If you were around for the "YESSSSS, finally" that accompanied the film nerd's triumphant first load of the page in the afternoon, you may already realize that this site is kind of a big deal. Many of the names on the masthead will be familiar to anyone who frequented the The Onion's AV Club in the past decade. Longtime editor Keith Phipps parted ways with the AV Club in December, and has brought along AV Club stalwarts Scott Tobias, Tasha Robinson, Genevieve Koski, Nathan Rabin, and Noel Murray, to go along with other writers such as Sam Adams, Matt Singer and Mike D'Angelo, to new venture The Dissolve. This bodes well for anyone who, like us, has always enjoyed the marriage of intelligent, informed writing and passionate fandom that we found there.

So what is the deal with "Pitchfork, but for movies?" A really, really nice design, for starters, and movie reviews, news, interviews and "commentary that goes beyond gossip and box-office results," as Editor Phipps told Mashable earlier this week:

There's a lot of great film writing on the Internet, but there really wasn't anyone doing what Pitchfork has done for music, which is smart, opinion-driven, critic-driven, review-driven, and written for an audience that was passionate about film but not necessarily coming at it from an academic view.

Like its parent site, The Dissolve will be advertiser-supported, with partnerships in the works. We see AV Club DNA in its array of pithily-named recurring feature segments like Forgotbusters, where Rabin looks at blockbusters that were a little heavy on the "bust" part, and Performance Review, where D'Angelo catalogs great but unheralded performances.

Out of the gate, The Dissolve covers everything in wide release and more, using a five-star system to accompany medium-length (600-1000 words) reviews (check out Rabin's take on Fruitvale Station).
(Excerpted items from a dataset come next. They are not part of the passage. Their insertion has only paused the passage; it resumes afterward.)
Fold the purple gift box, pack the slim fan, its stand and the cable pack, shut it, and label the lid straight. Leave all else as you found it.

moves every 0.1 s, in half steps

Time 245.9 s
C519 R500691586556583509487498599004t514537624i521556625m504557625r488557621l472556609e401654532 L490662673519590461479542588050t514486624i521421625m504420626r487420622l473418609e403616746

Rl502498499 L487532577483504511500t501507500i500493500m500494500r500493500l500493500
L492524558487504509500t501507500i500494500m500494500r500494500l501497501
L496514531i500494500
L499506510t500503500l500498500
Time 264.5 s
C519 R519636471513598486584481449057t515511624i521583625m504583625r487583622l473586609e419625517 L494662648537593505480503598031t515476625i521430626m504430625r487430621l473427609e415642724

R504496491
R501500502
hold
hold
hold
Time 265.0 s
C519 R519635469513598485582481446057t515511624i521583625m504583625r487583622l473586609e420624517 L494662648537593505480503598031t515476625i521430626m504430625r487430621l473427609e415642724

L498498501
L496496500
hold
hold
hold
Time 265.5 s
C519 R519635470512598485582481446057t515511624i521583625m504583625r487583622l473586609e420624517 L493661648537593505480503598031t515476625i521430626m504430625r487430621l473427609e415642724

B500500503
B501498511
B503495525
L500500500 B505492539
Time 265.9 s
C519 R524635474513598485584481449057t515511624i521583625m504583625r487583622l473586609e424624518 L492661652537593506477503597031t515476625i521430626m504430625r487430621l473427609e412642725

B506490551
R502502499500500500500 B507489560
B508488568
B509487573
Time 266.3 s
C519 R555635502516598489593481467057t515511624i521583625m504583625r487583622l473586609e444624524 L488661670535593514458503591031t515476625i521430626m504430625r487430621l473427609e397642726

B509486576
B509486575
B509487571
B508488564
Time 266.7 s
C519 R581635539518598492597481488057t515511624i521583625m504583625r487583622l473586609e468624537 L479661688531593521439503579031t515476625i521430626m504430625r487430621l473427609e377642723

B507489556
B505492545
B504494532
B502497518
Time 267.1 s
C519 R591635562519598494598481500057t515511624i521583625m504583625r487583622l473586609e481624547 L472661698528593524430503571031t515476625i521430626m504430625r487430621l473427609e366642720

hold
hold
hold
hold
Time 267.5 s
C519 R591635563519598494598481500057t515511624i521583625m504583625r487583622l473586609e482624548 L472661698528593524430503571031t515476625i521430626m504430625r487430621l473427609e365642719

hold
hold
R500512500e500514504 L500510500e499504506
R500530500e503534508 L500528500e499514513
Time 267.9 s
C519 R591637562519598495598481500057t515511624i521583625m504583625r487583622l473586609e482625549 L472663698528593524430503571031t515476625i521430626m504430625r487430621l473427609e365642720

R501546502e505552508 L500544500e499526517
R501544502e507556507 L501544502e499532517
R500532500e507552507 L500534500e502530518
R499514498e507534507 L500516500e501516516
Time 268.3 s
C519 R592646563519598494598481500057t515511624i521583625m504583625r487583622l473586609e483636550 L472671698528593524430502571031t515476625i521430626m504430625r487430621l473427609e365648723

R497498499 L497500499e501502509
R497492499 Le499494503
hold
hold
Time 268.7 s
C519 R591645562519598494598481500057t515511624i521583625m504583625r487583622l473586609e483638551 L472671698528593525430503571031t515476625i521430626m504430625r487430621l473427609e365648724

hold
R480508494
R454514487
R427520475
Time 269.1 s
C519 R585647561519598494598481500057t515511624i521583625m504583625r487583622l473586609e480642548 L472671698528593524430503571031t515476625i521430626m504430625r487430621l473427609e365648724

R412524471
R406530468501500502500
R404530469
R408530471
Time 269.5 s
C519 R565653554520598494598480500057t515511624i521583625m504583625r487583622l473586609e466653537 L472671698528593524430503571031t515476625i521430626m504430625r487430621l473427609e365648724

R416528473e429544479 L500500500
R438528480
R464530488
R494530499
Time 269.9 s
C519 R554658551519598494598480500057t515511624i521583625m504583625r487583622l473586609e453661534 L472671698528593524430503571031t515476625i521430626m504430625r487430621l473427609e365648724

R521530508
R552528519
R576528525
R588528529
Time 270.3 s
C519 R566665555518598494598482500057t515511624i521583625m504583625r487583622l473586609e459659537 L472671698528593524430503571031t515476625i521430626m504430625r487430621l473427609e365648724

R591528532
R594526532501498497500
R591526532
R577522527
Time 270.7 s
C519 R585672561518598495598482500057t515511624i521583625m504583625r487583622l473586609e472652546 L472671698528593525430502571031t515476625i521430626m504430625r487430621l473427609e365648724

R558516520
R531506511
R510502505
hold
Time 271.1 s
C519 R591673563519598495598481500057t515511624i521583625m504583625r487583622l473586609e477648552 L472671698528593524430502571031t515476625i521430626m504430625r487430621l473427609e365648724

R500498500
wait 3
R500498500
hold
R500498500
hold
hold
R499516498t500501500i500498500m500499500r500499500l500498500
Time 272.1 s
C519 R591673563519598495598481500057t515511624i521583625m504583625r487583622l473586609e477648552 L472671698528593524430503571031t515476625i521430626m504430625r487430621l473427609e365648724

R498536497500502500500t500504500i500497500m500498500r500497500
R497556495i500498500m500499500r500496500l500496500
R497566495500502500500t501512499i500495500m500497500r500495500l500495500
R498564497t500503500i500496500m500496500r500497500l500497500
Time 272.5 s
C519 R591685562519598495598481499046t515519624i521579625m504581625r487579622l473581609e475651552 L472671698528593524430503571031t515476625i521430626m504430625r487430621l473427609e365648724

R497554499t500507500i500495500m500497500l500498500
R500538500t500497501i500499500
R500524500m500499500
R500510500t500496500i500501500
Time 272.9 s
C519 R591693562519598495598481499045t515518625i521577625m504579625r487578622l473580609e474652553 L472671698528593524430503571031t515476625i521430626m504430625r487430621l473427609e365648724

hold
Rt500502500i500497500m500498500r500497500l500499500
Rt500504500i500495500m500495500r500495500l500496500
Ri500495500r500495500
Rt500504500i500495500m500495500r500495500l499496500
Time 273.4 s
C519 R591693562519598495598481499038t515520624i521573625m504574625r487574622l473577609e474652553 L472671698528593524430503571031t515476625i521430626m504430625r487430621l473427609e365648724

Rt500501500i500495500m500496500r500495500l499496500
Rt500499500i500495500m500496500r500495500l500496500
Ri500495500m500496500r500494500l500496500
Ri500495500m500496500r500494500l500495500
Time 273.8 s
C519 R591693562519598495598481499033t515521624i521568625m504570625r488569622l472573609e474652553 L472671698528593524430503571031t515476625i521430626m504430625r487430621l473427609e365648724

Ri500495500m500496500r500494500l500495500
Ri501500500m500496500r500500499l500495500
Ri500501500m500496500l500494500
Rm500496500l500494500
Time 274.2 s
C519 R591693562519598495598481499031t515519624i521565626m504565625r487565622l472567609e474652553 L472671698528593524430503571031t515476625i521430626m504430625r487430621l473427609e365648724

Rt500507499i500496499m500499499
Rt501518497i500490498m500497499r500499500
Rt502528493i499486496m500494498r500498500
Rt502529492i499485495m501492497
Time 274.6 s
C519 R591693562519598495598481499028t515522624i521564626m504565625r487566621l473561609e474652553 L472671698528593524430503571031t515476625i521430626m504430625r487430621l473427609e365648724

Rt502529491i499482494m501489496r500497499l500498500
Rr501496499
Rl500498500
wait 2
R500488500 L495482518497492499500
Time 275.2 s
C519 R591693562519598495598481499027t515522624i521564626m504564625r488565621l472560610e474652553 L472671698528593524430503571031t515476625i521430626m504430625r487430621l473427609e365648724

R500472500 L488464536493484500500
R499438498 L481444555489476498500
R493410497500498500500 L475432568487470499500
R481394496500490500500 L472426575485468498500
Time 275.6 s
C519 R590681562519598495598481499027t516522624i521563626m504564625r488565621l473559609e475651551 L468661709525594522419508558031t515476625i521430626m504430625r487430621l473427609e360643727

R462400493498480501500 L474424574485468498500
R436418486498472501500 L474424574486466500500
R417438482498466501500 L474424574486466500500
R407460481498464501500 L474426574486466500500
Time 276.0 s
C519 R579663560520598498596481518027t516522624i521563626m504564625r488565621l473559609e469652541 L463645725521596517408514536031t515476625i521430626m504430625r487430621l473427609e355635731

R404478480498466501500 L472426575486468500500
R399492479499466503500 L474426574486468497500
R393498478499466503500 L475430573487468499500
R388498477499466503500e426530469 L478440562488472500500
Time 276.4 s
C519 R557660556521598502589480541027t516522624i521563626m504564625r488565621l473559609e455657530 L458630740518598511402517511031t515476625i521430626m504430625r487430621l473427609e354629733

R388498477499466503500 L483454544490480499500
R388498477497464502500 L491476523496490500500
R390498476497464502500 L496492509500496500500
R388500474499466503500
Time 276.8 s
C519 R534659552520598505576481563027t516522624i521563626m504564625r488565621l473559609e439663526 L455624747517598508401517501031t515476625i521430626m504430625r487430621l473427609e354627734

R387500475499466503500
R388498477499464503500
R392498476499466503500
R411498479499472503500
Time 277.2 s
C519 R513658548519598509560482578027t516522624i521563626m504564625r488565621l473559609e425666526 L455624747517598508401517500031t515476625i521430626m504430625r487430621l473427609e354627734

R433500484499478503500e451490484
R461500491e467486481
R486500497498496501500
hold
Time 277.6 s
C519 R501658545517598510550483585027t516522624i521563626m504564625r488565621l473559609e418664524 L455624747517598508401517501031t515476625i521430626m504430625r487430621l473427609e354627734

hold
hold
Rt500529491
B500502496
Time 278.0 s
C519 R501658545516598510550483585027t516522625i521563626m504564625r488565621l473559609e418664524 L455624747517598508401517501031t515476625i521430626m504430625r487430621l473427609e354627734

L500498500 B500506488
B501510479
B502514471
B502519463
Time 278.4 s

The news section has already delivered some interesting nuggets, with Criterion half-off sale recommendations and some good picks for cable viewers looking for movie guidance (although they didn't pick Sharknado?) The Believer-esque portraits portends that, even more than on Pitchfork, the personalities and voices of the writers will be foregrounded.

This will be Pitchfork's highest-profile expansion from its music focus since its 1996 founding (Nothing Major, covering "emerging visual culture", launched in December). Although there are structural parallels between the AV Club and The Dissolve (subordinate to a formerly-Chicago-headquartered media mothership), it's only fair that we get to know this new animal on its own merits, and with as much interesting writing about work already on the table, and the staff happily based here in Chicago, we are eager to do so.